In Kapitel 3 geht Annette Beyer auf die Raumtheoretischen Grundlagen des Wohnens für eine Neuausrichtung der Reflexion Sozialer Arbeit ein, spezifischer aus den genannten Phänomenen interdisziplinäre Perspektiven analysiert und für die Soziale Arbeit anschlussfähig gemacht. Im Vordergrund der Diskussion […] „ergibt sich die leitende Fragestellung nach Anschlusspunkten, die eine wohntheoretische Perspektive für ausgewählte sozialarbeitswissenschaftliche Theorien bietet“ (Beyer, S. 60).

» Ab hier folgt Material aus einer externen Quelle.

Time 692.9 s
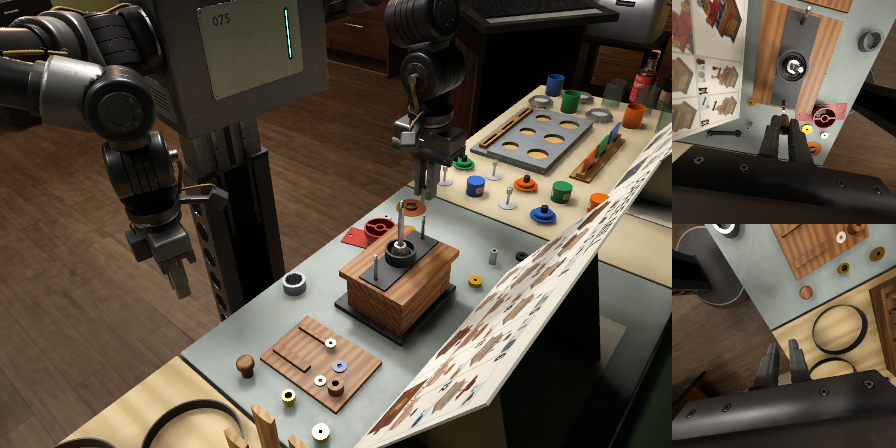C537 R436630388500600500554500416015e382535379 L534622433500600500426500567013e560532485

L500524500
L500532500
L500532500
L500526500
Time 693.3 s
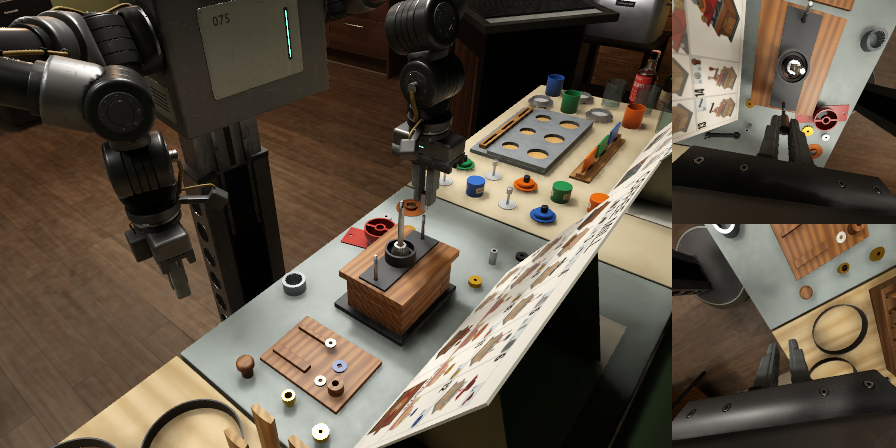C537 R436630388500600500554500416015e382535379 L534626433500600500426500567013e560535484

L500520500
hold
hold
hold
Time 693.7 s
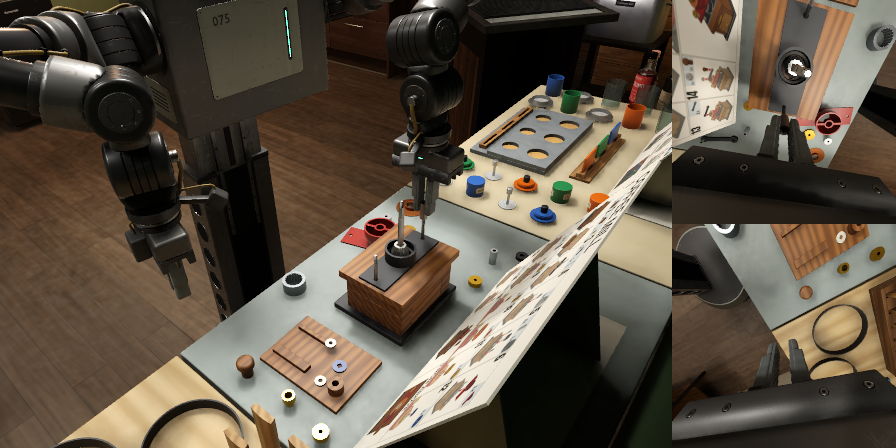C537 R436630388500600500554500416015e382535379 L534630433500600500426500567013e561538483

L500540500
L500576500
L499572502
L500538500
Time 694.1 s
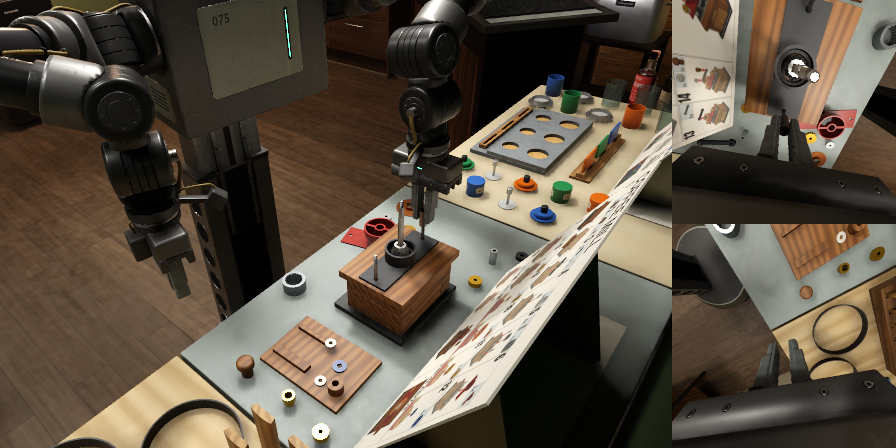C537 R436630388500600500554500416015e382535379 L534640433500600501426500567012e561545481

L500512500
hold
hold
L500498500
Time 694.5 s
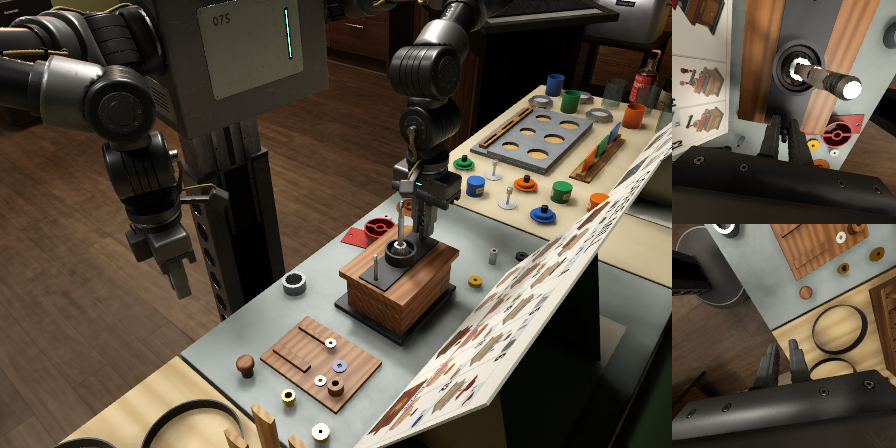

Dahingehend werden für die Soziale Arbeit institutionelle Rahmenbedingungen und interaktionsbezogene Erkenntnisse dargelegt:

  • Wohnen zwischen Sozialhandeln und Sozialraum
  • Kernpunkte interdisziplinärer wohntheoretischer Perspektiven aus Sicht der Erziehungswissenschaften und anhand multidisziplinärer theoretischer Zugänge
  • Das Desiderat wohnungstheoretischer Diskurse
  • Grenzfälle und Herausforderungen des Wohnens als Handlungsaspekte für die Soziale Arbeit

Hervorzuheben sind Aspekte Sozialer Arbeit, die noch keine eindeutige Antwort auf den Umgang mit den Herausforderungen haben und sich mit deren Entwicklungen und Auswirkungen kritisch reflexiv auseinandersetzen.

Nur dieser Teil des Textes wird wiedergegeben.